You're in a bar talking music with some friends. Someone cracks wise about whatever musical whipping boy springs into their head: some mediocre or simply unloved musician, or maybe the sort of album that is a universally agreed-upon creative failure that only great musicians get to make, and then only once in their lifetime.
Typically, there's no risk involved in taking that sort of shot, and everyone has an easy laugh. Your friends are your friends for a reason; you share common tastes in cultural matters like music. But this time is different — you hesitate, a line of sweat flashes across your brow, your stomach rises slightly, and you find yourself earnestly defending it. You're not convinced it deserves that sort of easy dismissal.

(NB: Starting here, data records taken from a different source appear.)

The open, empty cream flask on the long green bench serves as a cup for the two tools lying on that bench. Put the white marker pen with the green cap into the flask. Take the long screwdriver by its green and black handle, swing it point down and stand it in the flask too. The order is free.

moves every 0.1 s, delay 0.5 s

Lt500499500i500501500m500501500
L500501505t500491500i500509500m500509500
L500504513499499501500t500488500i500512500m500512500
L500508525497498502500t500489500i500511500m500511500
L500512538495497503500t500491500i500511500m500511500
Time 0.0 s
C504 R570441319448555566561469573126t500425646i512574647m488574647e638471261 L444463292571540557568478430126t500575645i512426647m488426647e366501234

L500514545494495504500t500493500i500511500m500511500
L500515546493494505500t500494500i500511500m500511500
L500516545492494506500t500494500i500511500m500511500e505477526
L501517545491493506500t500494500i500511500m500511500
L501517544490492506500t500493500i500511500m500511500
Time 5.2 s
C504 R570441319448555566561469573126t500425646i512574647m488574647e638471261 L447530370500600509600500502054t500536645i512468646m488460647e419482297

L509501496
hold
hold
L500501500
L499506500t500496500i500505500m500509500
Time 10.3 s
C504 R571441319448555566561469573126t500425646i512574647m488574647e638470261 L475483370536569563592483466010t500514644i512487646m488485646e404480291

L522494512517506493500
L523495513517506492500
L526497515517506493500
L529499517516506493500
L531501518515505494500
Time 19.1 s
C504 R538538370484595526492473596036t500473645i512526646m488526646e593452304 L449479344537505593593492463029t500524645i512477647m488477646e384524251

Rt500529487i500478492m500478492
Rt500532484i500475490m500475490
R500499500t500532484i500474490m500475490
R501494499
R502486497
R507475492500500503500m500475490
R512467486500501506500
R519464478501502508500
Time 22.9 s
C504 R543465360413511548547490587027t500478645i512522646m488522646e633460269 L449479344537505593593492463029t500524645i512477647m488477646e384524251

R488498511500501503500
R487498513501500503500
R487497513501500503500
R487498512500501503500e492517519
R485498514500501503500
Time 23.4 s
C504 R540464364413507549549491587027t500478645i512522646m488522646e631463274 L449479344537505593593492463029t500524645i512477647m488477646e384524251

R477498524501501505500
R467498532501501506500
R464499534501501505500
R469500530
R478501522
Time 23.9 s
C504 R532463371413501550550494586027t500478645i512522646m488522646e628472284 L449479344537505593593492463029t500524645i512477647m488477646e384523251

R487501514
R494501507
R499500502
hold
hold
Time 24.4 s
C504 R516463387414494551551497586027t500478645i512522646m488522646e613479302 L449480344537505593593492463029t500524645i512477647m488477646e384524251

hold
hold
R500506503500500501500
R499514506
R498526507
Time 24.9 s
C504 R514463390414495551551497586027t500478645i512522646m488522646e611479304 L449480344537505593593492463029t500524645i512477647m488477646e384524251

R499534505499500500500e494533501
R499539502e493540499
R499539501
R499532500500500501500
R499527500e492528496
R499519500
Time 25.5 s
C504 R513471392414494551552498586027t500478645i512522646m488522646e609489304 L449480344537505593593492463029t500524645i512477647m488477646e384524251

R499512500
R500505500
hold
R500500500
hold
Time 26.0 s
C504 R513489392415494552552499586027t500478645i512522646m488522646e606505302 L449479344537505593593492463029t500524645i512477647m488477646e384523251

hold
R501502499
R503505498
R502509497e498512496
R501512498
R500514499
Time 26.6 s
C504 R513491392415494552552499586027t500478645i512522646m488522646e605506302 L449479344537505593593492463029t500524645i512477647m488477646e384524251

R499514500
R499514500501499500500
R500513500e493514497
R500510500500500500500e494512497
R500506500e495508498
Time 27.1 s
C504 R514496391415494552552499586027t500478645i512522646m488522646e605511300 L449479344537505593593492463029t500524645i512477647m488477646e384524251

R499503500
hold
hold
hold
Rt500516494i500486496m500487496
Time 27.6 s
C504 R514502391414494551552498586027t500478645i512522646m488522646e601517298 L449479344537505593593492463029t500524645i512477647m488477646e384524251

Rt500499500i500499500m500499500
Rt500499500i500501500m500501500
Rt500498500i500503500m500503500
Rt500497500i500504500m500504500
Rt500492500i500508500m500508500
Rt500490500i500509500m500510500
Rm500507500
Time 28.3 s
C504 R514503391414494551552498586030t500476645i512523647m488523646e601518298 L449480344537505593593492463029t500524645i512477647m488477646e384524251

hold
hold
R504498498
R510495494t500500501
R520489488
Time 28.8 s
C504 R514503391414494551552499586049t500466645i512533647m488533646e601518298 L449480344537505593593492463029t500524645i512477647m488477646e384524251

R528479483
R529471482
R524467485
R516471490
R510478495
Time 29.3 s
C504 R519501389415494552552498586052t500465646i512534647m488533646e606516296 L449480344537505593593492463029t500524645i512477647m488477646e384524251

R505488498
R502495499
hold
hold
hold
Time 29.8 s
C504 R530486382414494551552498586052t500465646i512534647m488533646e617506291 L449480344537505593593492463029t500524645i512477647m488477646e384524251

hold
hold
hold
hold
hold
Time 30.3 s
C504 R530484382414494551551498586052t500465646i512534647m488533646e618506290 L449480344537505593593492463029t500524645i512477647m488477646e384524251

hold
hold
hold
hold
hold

The reaction from your friends is stunned and immediate. Pretty soon, people outside of your group are being pulled in. Sides are taken; bar stools are scooted out; tables are pulled up; round after round is ordered and put away - and all because you uttered the shocking words, "All I'm saying is, if 'This Love' was written by say, your friend's little brother's band, and not Maroon 5, you wouldn't think it was that bad. You'd say 'Man, little homey's got something there - this is a perfectly solid, inoffensively catchy pop song.' I don't like Adam Levine being People Magazine's 'Sexiest Man Alive,' and you don't like that awful 'She Will Be Loved' song. We're both understandably tired of hearing 'Moves Like Jagger.' But none of that bears on whether 'This Love' is a solid pop song. Which it is. And we should admit it."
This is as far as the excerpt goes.